Protecting cloud data throughout its lifecycle

Organizations have flocked from on-premises to the cloud over the past year, and protecting data during the transition has proven to be a monumental task. But now companies must focus on what happens after the migration.

The new reality is that these organizations and their cloud providers work under a shared responsibility model, in which the provider protects the cloud infrastructure and the customer protects the data inside the cloud. This means that they need an advanced, data-centric security approach that protects their sensitive data throughout various phases of its lifecycle: identification and discovery, transformation, protection and sharing.

● Identification and Discovery Phase. Upon data creation—and before entering the data analytics pipeline—it is critical to determine relative sensitivity of breach risk and apply protection methods that are appropriate. Companies must also determine what is considered personally identifiable information (PII) based on applicable compliance standards (e.g., GDPR or CCPA) and eventual use. Applying this information using detailed metadata also helps clear up any confusion about what a piece of data is and how sensitive it is.

● Transformation Phase. Once data has been deemed sensitive, the transformation phase begins. If the data is not to be utilized downstream, it can be masked. If the data is required to look similar to the original data, it can be tokenized, a process by which unrelated, scrambled characters of the same format disguise its value. For example, a tokenized Social Security number would consist of nine random numbers, so it looks like an actual SSN. This method disguises a piece of data with dummy characters and hides its real value.

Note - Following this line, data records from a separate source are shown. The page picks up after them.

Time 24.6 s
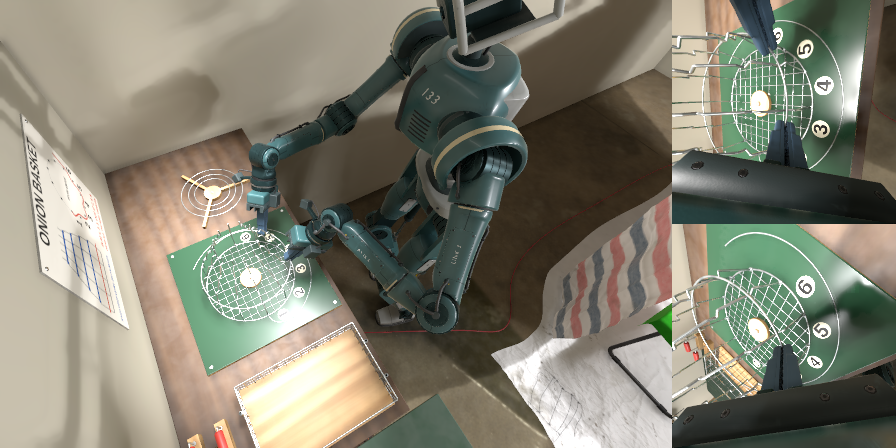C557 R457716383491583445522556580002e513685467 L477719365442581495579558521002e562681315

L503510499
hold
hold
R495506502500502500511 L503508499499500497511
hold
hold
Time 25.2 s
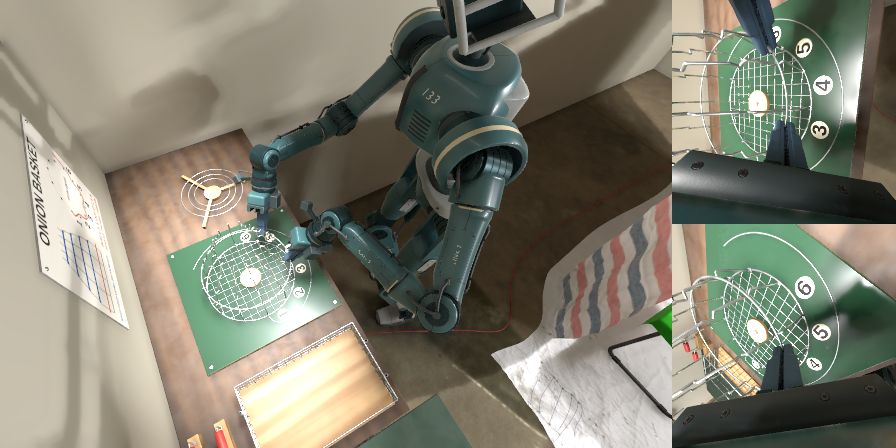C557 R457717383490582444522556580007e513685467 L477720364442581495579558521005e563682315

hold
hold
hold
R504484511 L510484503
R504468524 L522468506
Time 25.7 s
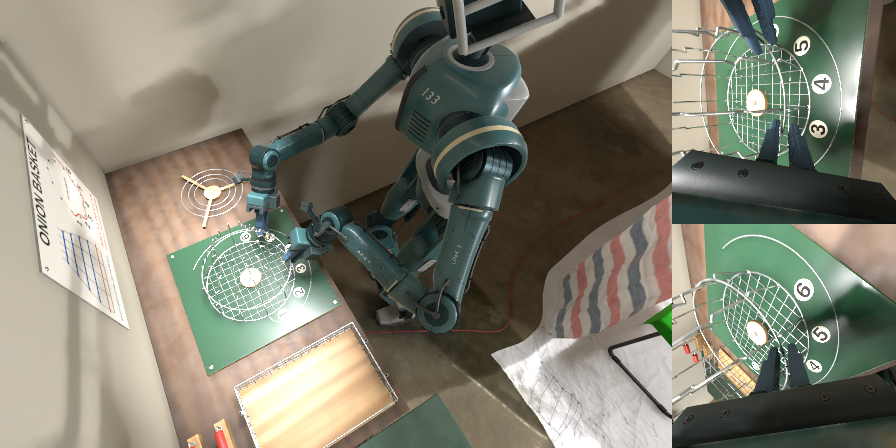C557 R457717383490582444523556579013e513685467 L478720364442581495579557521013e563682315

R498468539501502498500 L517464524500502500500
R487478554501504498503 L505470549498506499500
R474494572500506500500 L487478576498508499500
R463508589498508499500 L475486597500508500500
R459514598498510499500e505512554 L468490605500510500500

If the data is to be utilized in its original form but without exposing it in the clear, homomorphic techniques, such as secure multi-party compute (SMPC), must be deployed. This is now known as Privacy Preserving Computing (PEC), a Gartner Top 10 Strategic Technology Trend for 2021. It starts with encrypting the sensitive data using the AES-256 algorithm, which has proven to be cryptographically secure. This process converts data into unreadable ciphertext. Bring Your Own Key (BYOK) is emerging as a standard compliance requirement for regulated industries, such as financial services and healthcare. BYOK helps organizations protect their cloud data by enabling encryption or tokenization of sensitive data records using keys that only they can access, effectively giving them the “right to be forgotten.”

● Access Control and Sharing Phase. Transformed data is protected when it is at rest. But to ensure that data breaches are prevented, access to it must be carefully controlled. Role-Based Access Control (RBAC) is one such capability that allows for granular policy-based control based on an employee’s persona. For example, a test and development engineer may only need access to tokenized data, while a data scientist may need the actual data to run algorithms. With RBAC, it is possible to create such adaptations or views of protected data. As more data is collected and the benefits of data analytics are realized, enterprises understand that their analyzed data alone is not enough to garner the insight necessary for market differentiation.

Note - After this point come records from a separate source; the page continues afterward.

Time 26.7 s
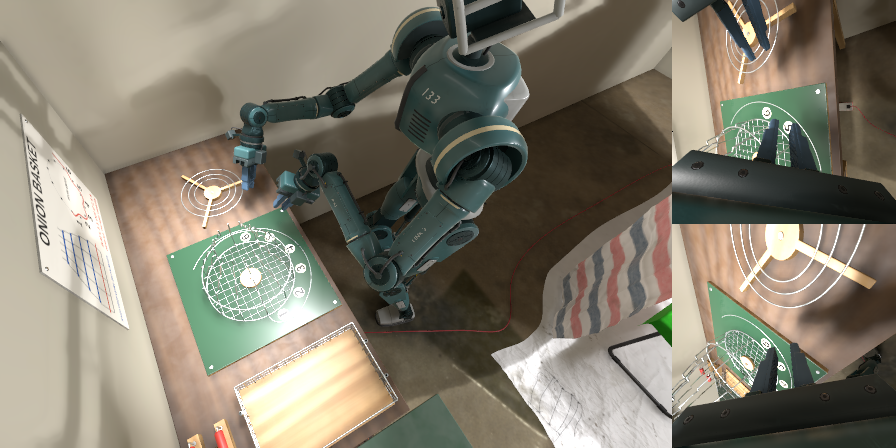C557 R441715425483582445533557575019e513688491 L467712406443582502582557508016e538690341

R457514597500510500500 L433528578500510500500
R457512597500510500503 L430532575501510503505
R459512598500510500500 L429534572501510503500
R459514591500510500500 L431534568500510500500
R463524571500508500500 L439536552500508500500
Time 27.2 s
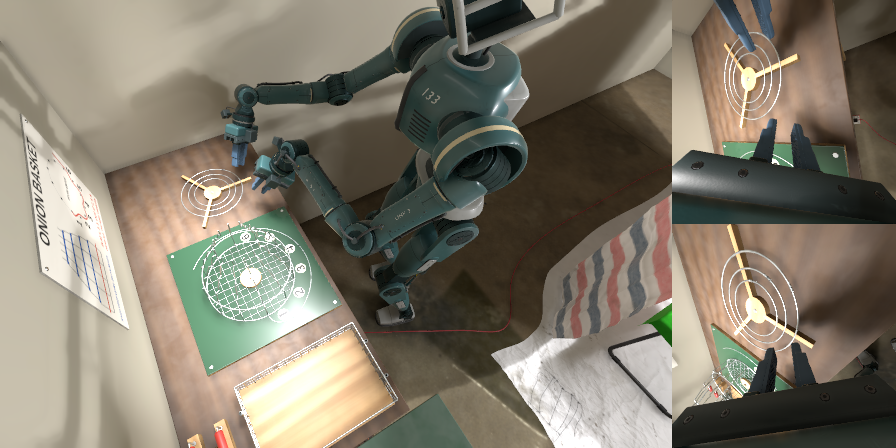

Sharing data with other organizations and lateral partners provides deeper analysis and context to guide critical business decisions. To share data safely, organizations can use PEC techniques to securely share data across multiple disparate organizations without letting other participating organizations see anyone else’s sensitive data. The benefit of this approach is that private data remains private, but collectively, organizations can process the data for analytics and business intelligence. This capability can address problems like anonymized threat detection or healthcare outcome analysis, in which multiple parties generate sensitive data that needs to be processed by a third-party data processor. One would only need to allocate a unique key to each data generator, encrypt that data with it and share the key with the data processor to analyze without ever revealing the actual data in the clear.

Enterprise dependence on the cloud has accelerated to unprecedented levels, and the days of an on-premises-first environment are in the rearview mirror. Cloud computing requires a new way of looking at security to ensure that data, which holds the potential of enormous ROI, is protected responsibly regardless of how, when or where it is being used.

Learn more about how Baffle helps enterprises with its data protection service for protecting the data analytics pipeline, including secure data sharing.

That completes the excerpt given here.